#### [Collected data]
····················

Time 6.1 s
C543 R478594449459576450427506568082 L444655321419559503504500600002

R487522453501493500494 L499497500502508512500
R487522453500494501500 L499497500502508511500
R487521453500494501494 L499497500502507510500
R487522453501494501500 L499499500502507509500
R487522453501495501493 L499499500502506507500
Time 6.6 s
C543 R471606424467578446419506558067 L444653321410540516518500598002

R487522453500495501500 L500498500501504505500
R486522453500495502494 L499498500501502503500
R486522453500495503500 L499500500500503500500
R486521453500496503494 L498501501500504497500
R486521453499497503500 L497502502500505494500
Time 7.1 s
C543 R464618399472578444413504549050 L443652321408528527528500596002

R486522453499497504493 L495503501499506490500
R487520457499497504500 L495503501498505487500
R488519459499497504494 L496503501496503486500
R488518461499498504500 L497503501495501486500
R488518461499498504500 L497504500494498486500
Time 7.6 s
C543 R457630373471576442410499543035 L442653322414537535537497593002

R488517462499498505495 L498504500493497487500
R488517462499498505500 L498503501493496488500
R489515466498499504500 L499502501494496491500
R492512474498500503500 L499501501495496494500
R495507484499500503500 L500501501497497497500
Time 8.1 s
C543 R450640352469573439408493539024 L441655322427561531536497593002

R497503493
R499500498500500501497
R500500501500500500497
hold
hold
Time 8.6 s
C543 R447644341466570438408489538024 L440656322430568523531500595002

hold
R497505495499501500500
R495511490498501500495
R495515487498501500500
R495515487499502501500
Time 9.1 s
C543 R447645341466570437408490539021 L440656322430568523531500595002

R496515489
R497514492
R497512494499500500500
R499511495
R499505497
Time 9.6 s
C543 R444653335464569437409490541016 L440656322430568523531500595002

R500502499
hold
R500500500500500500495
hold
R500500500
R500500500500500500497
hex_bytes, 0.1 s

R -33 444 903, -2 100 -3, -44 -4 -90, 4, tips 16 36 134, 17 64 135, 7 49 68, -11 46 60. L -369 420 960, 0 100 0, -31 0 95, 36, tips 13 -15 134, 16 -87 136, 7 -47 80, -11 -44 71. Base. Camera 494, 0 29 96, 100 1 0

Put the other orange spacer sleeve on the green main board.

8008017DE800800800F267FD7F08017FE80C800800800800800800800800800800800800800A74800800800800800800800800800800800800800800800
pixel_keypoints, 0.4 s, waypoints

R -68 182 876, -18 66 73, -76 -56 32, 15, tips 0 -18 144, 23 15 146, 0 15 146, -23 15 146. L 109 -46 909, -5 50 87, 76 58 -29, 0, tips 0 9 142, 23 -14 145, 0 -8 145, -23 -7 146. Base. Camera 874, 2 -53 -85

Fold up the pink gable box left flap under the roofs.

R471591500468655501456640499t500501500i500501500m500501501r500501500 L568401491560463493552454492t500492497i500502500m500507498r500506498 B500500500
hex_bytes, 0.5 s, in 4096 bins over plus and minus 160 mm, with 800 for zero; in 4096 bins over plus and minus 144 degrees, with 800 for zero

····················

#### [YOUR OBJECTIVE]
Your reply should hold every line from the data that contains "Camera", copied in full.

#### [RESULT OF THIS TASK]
R -33 444 903, -2 100 -3, -44 -4 -90, 4, tips 16 36 134, 17 64 135, 7 49 68, -11 46 60. L -369 420 960, 0 100 0, -31 0 95, 36, tips 13 -15 134, 16 -87 136, 7 -47 80, -11 -44 71. Base. Camera 494, 0 29 96, 100 1 0
R -68 182 876, -18 66 73, -76 -56 32, 15, tips 0 -18 144, 23 15 146, 0 15 146, -23 15 146. L 109 -46 909, -5 50 87, 76 58 -29, 0, tips 0 9 142, 23 -14 145, 0 -8 145, -23 -7 146. Base. Camera 874, 2 -53 -85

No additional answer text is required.